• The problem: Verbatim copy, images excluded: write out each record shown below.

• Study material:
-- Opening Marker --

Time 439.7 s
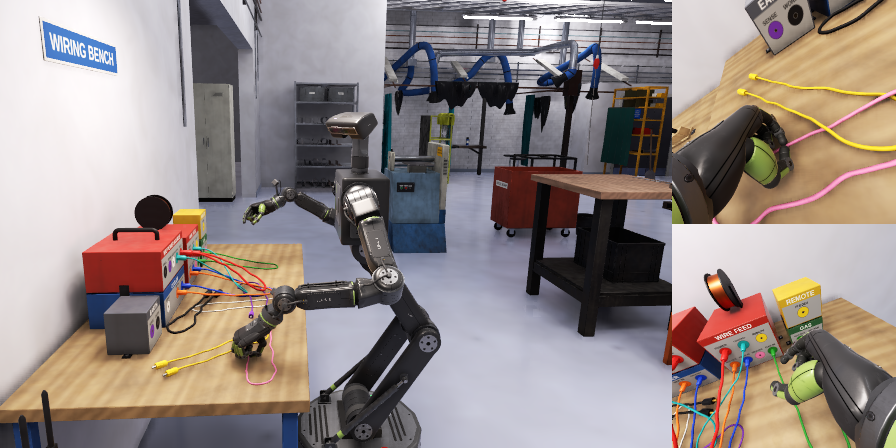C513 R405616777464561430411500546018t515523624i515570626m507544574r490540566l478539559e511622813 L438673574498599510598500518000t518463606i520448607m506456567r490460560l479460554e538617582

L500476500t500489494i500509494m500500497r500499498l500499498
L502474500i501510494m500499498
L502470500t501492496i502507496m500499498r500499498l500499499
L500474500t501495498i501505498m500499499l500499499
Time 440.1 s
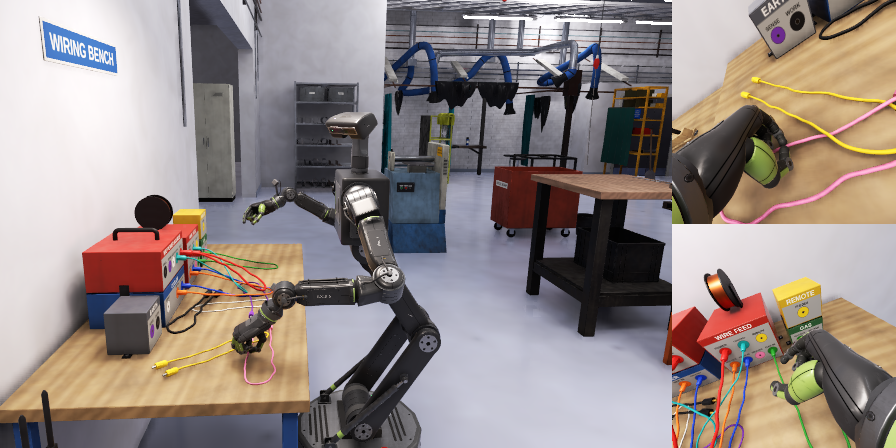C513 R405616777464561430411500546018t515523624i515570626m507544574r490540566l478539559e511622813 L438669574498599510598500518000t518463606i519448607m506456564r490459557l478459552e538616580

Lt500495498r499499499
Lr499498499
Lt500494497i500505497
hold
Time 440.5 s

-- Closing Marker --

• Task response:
Time 439.7 s
C513 R405616777464561430411500546018t515523624i515570626m507544574r490540566l478539559e511622813 L438673574498599510598500518000t518463606i520448607m506456567r490460560l479460554e538617582

L500476500t500489494i500509494m500500497r500499498l500499498
L502474500i501510494m500499498
L502470500t501492496i502507496m500499498r500499498l500499499
L500474500t501495498i501505498m500499499l500499499
Time 440.1 s
C513 R405616777464561430411500546018t515523624i515570626m507544574r490540566l478539559e511622813 L438669574498599510598500518000t518463606i519448607m506456564r490459557l478459552e538616580

Lt500495498r499499499
Lr499498499
Lt500494497i500505497
hold
Time 440.5 s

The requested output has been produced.